The key word here is schema-less , a feature with advantages and disadvantages (see this presentation by Martin Fowler on the subject).
I have had good experience with large systems of:
- E-commerce ⇒ They usually have very complicated relational models to represent attributes / attribute groups / category hierarchy / category attributes. etc.
- Positions and Resumes ⇒ Usually deal with unstructured textual information. Algorithms for determining relevance are extremely important.
- Telco ⇒ Store diverse configurations that are difficult to structure in a relational model.
In fact, from a certain volume of data, as well as for certain read and write characteristics, enterprise search , NoSQL or both are pretty much necessary to keep the system responsive.
How it works
In both cases it is possible to create documents with different attributes (eg, in JSON format), including complex attributes ( arrays , nested types, etc). Documents with different attributes can be grouped into the same category (ie a document's type does not define its attributes).
When you search for a certain document (eg by id ), you get all the information that persisted about that document (ie, all attributes).
When you make a query using a certain attribute, the engines search only the documents that contain that attribute.
In practice, your application ends up knowing and defining the rules for the attributes (eg, a car will always have
ano , but only imported cars have the country of origin attribute) and you make "sane" queries on top of these rules. It's what Martin Fowlwer calls implicit schemas .
Performance: The correct use of these solutions is much more efficient than the EVA standard in relational databases. These solutions are designed to quickly scale and return query results on massive data sets .
Queries: Searches by types, ranges, logical searches, sorting, scoring , full text search , in short, all kinds of things can be done. Of course, tools have their own characteristics. It takes a while for you to understand how to structure information efficiently, as well as getting rid of the addiction to aggregate functions, having clauses and the like (although even this type of query can be done with MapReduce solutions).

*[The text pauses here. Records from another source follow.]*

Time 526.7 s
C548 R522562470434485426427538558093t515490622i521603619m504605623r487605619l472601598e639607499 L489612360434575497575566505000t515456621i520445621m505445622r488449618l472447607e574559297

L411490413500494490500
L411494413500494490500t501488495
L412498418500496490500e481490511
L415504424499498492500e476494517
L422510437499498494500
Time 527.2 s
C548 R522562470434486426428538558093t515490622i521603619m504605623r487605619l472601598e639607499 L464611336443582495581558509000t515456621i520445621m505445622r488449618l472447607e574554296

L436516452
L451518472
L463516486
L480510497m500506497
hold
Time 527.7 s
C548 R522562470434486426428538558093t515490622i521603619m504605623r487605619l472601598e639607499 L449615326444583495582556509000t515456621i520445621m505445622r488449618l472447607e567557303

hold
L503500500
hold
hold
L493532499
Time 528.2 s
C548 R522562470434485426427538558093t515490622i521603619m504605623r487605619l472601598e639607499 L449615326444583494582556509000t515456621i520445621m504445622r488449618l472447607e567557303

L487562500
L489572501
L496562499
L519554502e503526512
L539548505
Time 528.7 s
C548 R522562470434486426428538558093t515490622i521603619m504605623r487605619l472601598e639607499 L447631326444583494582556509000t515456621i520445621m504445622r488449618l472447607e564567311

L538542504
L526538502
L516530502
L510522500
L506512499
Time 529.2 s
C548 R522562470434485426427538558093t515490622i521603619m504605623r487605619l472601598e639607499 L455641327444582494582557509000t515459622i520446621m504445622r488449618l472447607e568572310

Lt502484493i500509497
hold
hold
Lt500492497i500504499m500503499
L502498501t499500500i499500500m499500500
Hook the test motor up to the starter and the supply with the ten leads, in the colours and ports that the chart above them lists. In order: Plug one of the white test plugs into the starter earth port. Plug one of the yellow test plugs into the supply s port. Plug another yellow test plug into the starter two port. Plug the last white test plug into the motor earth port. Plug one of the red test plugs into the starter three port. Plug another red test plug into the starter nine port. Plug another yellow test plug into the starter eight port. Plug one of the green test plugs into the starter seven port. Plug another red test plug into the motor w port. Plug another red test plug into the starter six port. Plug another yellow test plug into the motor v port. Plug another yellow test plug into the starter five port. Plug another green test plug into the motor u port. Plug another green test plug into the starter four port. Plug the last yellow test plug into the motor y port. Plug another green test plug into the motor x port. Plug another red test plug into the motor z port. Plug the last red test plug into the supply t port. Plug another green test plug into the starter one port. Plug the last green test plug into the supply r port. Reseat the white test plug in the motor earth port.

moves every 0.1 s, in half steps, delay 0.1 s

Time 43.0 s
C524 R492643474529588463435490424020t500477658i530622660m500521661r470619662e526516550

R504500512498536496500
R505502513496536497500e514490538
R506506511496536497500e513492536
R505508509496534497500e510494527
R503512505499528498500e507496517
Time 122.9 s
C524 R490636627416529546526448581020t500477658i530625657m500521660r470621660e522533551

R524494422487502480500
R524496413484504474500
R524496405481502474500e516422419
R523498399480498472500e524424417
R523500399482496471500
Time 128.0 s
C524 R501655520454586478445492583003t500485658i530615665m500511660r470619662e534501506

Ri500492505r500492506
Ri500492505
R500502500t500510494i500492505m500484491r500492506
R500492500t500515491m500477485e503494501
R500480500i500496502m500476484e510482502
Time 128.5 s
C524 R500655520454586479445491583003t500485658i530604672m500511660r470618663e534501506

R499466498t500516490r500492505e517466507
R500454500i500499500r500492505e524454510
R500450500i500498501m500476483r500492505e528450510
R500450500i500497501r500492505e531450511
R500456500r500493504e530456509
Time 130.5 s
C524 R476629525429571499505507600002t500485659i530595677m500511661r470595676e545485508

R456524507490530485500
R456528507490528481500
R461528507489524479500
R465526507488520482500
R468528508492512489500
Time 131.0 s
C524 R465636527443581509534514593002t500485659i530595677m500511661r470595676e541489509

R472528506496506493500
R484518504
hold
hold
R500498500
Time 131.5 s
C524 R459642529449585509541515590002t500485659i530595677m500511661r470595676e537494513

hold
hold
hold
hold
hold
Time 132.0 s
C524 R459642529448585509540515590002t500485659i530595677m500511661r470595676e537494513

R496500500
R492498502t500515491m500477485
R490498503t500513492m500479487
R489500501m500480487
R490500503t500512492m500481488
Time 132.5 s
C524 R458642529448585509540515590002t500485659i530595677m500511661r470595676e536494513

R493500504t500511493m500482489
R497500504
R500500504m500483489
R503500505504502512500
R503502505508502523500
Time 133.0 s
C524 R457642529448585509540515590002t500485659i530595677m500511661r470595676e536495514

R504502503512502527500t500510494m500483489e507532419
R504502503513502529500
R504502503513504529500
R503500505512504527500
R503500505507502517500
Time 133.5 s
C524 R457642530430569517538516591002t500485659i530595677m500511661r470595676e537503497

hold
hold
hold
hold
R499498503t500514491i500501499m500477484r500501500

ACID/BASE : As with relational databases, NoSQL tools can often be configured to support different consistency/availability/fault tolerance characteristics (see CAP Theorem ). Each tool also has its own transaction and serialization mechanisms*.
Practicality: Persist your documents and make all kinds of queries (as well as updates , deletes , partial updates , etc). Everything is very simple (the learning curve of Relational DBMSs, in my view, is much steeper).
* Specific to the mentioned tools: You will have no problem with concurrent reads or writes. I just recommend keeping at least two nodes up at all times (especially for MongoDB). The intention here is not (only) to guarantee high availability, but to get the most out of the tools. I recommend doing this even for the development environment… This task is much simpler than it looks (I did local configurations with VMs on my laptop, I didn't waste more than an hour configuring MongoDB and Elasticsearch).